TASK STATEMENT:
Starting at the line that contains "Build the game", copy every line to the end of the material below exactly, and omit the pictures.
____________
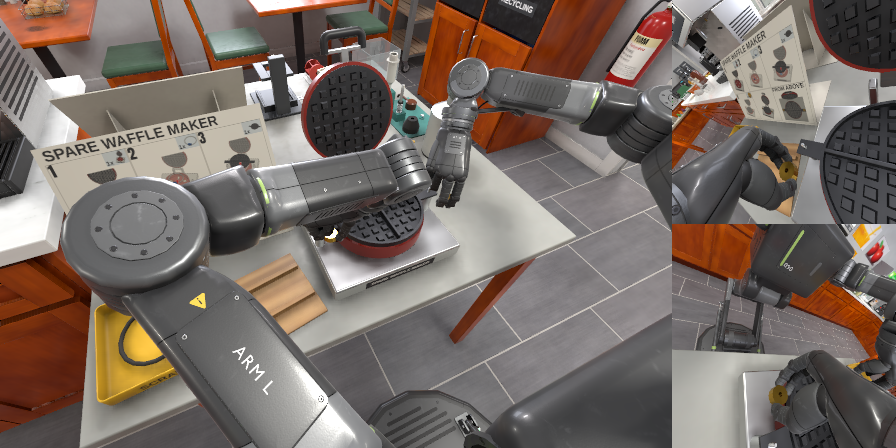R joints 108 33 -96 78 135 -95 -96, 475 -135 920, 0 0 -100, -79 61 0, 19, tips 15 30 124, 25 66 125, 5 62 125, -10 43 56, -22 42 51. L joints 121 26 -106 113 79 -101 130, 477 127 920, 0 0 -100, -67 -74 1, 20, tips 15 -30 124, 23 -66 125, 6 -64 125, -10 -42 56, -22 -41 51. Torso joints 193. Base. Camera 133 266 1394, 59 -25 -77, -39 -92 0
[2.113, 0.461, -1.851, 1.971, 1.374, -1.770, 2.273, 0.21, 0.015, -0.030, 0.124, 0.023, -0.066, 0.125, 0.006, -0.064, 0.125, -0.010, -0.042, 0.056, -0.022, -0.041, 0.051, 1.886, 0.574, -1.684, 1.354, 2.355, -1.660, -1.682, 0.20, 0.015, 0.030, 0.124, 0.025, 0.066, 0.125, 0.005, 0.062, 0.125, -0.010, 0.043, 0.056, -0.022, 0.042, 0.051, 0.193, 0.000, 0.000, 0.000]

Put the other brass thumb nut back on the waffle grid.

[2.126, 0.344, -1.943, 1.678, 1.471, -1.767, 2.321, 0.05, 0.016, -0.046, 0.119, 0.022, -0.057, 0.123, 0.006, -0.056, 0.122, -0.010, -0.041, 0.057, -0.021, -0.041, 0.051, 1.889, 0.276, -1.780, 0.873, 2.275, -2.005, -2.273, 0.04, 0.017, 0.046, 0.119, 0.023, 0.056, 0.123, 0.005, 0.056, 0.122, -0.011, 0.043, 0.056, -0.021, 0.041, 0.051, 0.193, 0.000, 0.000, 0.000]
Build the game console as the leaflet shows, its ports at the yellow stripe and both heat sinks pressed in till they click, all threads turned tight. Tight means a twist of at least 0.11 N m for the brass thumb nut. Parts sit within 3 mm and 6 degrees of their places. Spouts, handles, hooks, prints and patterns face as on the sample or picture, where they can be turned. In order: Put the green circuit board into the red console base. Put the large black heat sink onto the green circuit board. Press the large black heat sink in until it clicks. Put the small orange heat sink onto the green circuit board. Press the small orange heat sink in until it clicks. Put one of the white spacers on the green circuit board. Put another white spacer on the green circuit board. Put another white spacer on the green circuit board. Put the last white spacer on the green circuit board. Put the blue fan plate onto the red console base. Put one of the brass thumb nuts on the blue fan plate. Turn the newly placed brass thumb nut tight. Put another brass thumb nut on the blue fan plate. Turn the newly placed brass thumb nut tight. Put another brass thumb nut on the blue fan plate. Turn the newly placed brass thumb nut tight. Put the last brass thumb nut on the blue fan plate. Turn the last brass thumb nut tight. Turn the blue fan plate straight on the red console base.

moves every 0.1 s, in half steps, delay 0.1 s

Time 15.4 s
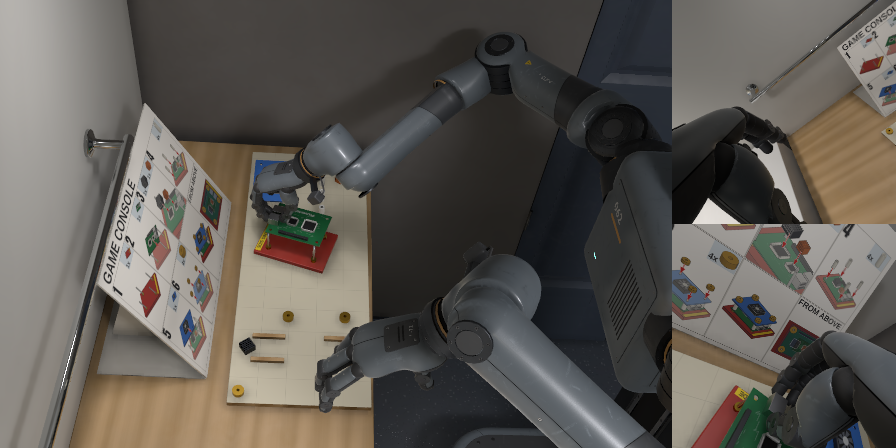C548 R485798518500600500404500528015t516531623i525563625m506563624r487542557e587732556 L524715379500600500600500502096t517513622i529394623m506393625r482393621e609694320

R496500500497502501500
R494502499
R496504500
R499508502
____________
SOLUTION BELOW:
Build the game console as the leaflet shows, its ports at the yellow stripe and both heat sinks pressed in till they click, all threads turned tight. Tight means a twist of at least 0.11 N m for the brass thumb nut. Parts sit within 3 mm and 6 degrees of their places. Spouts, handles, hooks, prints and patterns face as on the sample or picture, where they can be turned. In order: Put the green circuit board into the red console base. Put the large black heat sink onto the green circuit board. Press the large black heat sink in until it clicks. Put the small orange heat sink onto the green circuit board. Press the small orange heat sink in until it clicks. Put one of the white spacers on the green circuit board. Put another white spacer on the green circuit board. Put another white spacer on the green circuit board. Put the last white spacer on the green circuit board. Put the blue fan plate onto the red console base. Put one of the brass thumb nuts on the blue fan plate. Turn the newly placed brass thumb nut tight. Put another brass thumb nut on the blue fan plate. Turn the newly placed brass thumb nut tight. Put another brass thumb nut on the blue fan plate. Turn the newly placed brass thumb nut tight. Put the last brass thumb nut on the blue fan plate. Turn the last brass thumb nut tight. Turn the blue fan plate straight on the red console base.

moves every 0.1 s, in half steps, delay 0.1 s

Time 15.4 s
C548 R485798518500600500404500528015t516531623i525563625m506563624r487542557e587732556 L524715379500600500600500502096t517513622i529394623m506393625r482393621e609694320

R496500500497502501500
R494502499
R496504500
R499508502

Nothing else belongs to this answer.